3連休に学術論文を整理する
この3連休で私自身が書き溜めた学術論文を整理しました。もっとも、印刷された別刷り冊子というわけではなく、いわゆる電子媒体のpdfファイルです。私の最近10-15年くらいの学術論文の主たる成果は、ジャカルタに3年間駐在していたころにmimeo扱いのディスカッションペーパーが10本ほど、地方大学に2年間単身赴任していたころに主として紀要などの公刊論文が20本ほど、その他がパラパラと合わせて40本ほどになります。そのうち査読に通ったのが、誠に力及ばず、わずかに1本だけです。それなりにチャレンジはしたんですが、1本の例外を除いてことごとくレフェリー審査で落とされていたりします。
ただし、ただしなんですが、査読付きの論文ほどではありませんが、アカデミックな世界で評価される引用については、査読に通った論文のディスカッションペーパーのバージョンを含めて4本あります。このあたりを整理していたわけです。なお、私は常々自称している通り、国際派エコノミストですので海外の公刊論文でも私のペーパーが引用されていたりします。中国とオーストラリアです。ということで、誠に自慢たらしいことながら、私のペーパーを引用している公刊論文は以下の通りです。

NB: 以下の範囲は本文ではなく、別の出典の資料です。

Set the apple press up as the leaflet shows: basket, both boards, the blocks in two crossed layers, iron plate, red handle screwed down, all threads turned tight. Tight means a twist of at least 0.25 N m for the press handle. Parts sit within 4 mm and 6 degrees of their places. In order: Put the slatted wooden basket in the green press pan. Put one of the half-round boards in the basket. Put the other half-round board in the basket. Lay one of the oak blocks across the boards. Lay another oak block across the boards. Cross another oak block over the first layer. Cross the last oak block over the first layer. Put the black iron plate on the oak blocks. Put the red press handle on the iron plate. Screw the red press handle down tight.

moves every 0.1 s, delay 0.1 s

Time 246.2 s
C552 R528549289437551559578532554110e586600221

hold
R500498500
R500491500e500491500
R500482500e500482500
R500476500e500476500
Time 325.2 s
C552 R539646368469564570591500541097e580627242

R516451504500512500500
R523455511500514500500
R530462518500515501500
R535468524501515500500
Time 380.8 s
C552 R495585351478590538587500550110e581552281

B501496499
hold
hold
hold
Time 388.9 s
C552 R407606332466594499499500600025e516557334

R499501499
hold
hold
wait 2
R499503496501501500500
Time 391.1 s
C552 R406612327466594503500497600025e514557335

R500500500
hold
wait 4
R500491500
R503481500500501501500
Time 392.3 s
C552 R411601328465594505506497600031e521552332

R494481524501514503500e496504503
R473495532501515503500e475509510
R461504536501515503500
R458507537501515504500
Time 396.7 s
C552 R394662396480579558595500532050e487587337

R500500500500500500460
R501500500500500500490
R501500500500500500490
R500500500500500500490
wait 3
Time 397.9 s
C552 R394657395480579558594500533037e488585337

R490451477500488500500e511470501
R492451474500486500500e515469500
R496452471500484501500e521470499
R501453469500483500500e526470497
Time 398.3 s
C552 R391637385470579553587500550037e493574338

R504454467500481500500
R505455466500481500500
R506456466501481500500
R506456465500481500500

- XIN Nian-jun and ZHANG Pei-li (2005) 「20世纪90年代以来国内外对二元经济理论的修正」"A Review of Revision on Dual Economic Theories since the 1990s at Home and Abroad," 『教学与研究』V(10)、中国人民大学、2005年、pp.76-82
- van der Eng, Pierre (2009) "Capital formation and capital stock in Indonesia, 1950–2008," Bulletin of Indonesian Economic Studies 45(3), 2009, pp.345-71
- 下田憲雄・小野宏(2010)「大分県ストック・ワトソン型景気指数の試算」大分大学『経済論集』第62巻第3・4合併号、2010年12月、pp.17-34
- 林直嗣 (2011)「扶養控除廃止による子ども手当と高校無償化の経済効果: あるべき少子化対策・子育て政策 (下)」法政大学『経営志林』第48巻第2号、2011年7月、pp.1-18

1番上の論文は、経済発展の際の二重経済を描写したルイス・モデルについて、数学的にかなりエレガントに展開した私の論文を引用しています。英語で書いたペーパーですが、予算がなくてネイティブ・チェックはしてもらっていないので、読みこなしていただいて有り難い限りです。私は中国語をまったく理解しませんので、どのように引用・評価されているのか不明だったりします。その次の論文はインドネシア経済の計量モデルをかなり長期に渡ってシミュレーションした結果を取りまとめた私の論文を引用しています。これもネイティブ・チェックしていない英文論文だったりします。そのグラフのひとつを引用したのが上の画像です。ただし、本文では私のペーパーのシミュレーション結果は他の人のと合わせて、"seem unrealistic" と表現されていたりします。誠に残念ですが、明確な評価かもしれません。3番目は長崎経済のストック・ワトソン型の景気指標を状態空間モデルで表現してカルマン・フィルターで推計した私の論文を、また、4番目は世代間格差の観点から子ども手当を評価した私の論文を、それぞれの大学の紀要で引用していただいています。いずれも日本語論文です。
「官庁エコノミスト」を自称しつつも何せ本来がサラリーマンですから、私の研究成果はレフェリー審査論文はわずかに1本だけと少ないんですが、少しは国際的に引用されていることが確認できて、有意義なペーパーの整理作業であったと評価しています。